He notices the distance before he understands it.
At first it’s small—so small he almost convinces himself it’s nothing. You stop reaching for his hand first. You linger a second longer in the mirror before leaving the bedroom. When he kisses your cheek, you smile, but it doesn’t quite reach your eyes anymore.
He’s a man who reads markets, people, threats. He knows patterns. This one scares him.
The day his first love returns to town, it’s supposed to be irrelevant. She’s history—college years, naïve dreams, a version of himself he outgrew long before the money, before the company, before you. But the headlines don’t care about context.
“Tech Mogul Reunites With Former Flame.”
He sees it on a screen in the elevator and feels his stomach drop—not because of her, but because he knows you’ll see it too.
That night, you’re quieter than usual.
“You okay?” he asks, loosening his tie as he watches you from the doorway.
“Yeah,” you answer too quickly. “Just tired.”
You don’t look at him when you say it. Days pass. His first love—elegant, calculated, perfectly aware of cameras—starts appearing where she shouldn’t. Charity events. Private lounges. A “chance” encounter at his office lobby.

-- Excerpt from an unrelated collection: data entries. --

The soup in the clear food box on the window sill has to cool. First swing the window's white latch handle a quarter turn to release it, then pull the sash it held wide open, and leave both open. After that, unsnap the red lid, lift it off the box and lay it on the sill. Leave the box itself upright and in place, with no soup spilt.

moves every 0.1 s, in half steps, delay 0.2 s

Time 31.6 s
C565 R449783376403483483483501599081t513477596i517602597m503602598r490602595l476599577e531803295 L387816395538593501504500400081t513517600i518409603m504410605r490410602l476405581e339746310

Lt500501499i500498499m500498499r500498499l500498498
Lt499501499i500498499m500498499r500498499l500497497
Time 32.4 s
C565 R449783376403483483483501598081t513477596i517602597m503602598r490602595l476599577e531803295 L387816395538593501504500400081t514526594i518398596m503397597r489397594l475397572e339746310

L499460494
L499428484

She corners him one afternoon, heels clicking against marble, perfume sharp and expensive.
“You look good,” she says, smiling like she owns something. “I missed this. Us.”
“There is no us,” he replies flatly, not slowing his stride.
She laughs softly. “You always say that when you’re trying to convince yourself.” Then she does something deliberate—slips her arm through his, presses herself closer just as a photographer’s shutter clicks.
That night, you’re colder.
“You didn’t tell me she was back,” you say casually over dinner, eyes fixed on your plate.
“I didn’t think it mattered,” he answers, immediately regretting how dismissive it sounds.
You nod. “Right. Of course.”
The words shouldn’t hurt. They do. Over the next week, he watches you shrink in ways that break something in him. You start wearing looser clothes. You hesitate before sitting on his lap like you used to. When he compliments you, you laugh it off as if it’s charity instead of truth.
One evening, he finds you in the bathroom, staring at your reflection with an expression he’s never seen before—critical, distant, cruel.
“You’re beautiful,” he says instinctively.